I first heard of the four female astronauts in space in a Tina Fey monologue on SNL two weeks ago. Fey said something like ‘if you told anyone in the 70s about four female astronauts in space it would be in reference to a porno, but today it doesn’t even make news’. I didn’t know what she was talking about, was it a joke? So I checked. And it is true. According to a piece in a UK paper, it is “a record for the most women in space” nearly fifty years after “the Soviet Union put the first woman into orbit.” So why aren’t we talking about it? I ran it by a couple of girlfriends who also had not heard the news. Ok so Iceland has a volcano, China an earthquake, Poland a tragic air crash. But this is history here…or do we still only tell history from a male point of view?

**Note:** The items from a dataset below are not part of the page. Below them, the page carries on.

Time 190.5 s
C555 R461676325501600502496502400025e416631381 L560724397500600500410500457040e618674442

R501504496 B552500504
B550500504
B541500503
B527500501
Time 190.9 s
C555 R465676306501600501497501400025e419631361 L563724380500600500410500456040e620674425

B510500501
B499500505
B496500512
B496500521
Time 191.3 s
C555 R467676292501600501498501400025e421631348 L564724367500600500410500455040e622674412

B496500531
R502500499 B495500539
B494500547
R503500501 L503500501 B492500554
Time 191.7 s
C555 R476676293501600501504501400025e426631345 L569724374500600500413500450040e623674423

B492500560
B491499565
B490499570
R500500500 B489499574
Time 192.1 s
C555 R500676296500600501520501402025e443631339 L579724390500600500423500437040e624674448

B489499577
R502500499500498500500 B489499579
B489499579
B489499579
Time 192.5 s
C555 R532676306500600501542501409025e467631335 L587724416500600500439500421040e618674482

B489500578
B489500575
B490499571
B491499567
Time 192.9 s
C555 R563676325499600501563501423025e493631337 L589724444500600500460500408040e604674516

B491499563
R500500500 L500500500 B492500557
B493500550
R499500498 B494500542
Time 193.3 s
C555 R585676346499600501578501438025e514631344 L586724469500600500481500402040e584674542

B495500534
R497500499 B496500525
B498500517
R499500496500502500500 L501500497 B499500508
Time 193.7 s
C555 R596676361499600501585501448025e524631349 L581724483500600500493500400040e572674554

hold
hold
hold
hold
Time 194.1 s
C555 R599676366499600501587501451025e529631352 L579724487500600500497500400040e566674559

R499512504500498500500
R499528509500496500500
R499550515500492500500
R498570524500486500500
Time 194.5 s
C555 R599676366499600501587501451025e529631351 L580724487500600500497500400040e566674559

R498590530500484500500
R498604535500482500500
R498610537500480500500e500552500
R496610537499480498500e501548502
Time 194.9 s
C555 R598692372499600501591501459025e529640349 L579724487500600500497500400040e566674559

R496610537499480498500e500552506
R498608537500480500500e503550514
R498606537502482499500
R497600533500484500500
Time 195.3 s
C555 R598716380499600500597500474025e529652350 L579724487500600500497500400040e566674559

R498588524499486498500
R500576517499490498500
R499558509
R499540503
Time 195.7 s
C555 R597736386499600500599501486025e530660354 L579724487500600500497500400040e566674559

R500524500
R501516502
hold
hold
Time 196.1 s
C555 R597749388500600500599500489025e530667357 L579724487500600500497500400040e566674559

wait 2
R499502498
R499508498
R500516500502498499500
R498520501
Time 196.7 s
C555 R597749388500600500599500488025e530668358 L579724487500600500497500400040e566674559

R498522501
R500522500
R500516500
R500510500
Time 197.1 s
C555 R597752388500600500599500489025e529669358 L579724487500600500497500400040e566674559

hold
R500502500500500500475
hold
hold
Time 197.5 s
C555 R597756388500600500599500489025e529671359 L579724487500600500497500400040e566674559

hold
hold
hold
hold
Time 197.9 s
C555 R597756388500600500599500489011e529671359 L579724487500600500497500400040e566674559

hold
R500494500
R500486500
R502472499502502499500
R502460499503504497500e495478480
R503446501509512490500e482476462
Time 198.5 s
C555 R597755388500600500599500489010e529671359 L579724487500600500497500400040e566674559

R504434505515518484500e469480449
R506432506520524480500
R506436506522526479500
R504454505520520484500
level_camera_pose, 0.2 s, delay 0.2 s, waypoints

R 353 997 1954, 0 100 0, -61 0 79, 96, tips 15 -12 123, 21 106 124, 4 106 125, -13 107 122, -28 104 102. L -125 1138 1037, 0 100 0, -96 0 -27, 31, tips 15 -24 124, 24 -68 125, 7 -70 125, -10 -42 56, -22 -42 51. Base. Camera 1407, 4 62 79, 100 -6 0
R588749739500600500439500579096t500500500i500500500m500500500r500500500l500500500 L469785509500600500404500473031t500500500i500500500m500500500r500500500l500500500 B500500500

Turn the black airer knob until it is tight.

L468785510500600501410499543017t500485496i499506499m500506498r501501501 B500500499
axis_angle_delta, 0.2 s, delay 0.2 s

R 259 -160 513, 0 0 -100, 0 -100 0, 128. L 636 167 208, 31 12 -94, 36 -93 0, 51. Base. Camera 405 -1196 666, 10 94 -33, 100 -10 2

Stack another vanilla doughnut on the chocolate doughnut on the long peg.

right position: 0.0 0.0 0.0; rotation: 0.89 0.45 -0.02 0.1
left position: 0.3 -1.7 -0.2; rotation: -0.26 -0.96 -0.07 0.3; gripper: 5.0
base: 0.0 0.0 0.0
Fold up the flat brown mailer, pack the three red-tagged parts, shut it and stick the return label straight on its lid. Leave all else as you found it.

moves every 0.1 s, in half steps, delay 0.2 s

Then I read, “Out of the Loop in Silicon Valley: In the Wide-Open World of Tech, Why So Few Women?” by a former colleague of mine Claire Cain Miller (we overlapped at Forbes magazine) and I started fuming. She starts with this story which I have to share again because it is so telling: ” CANDACE FLEMING’S résumé boasts a double major in industrial engineering and English from Stanford, an M.B.A. from Harvard, a management position at Hewlett-Packard and experience as president of a small software company. But when she was raising money for Crimson Hexagon, a start-up company she co-founded in 2007, she recalls one venture capitalist telling her that it didn’t matter that she didn’t have business cards, because all they would say was “Mom.” Another potential backer invited her for a weekend yachting excursion by showing her a picture of himself on the boat — without clothes. When a third financier discovered that her husband was also a biking enthusiast, she says, he spent more time asking if riding affected her husband’s reproductive capabilities than he did focusing on her business plan. Ultimately, none of the 30 venture firms she pitched financed her company. She finally raised $1.8 million in March 2008 from angel investors including Golden Seeds, a fund that emphasizes investing in start-ups led by women.

Is this the world in which I am raising a daughter? It is supposed to be better than this. So I found Parenting’s “5 Skills Every Kid Needs” to be helpful because it still is an imperfect world.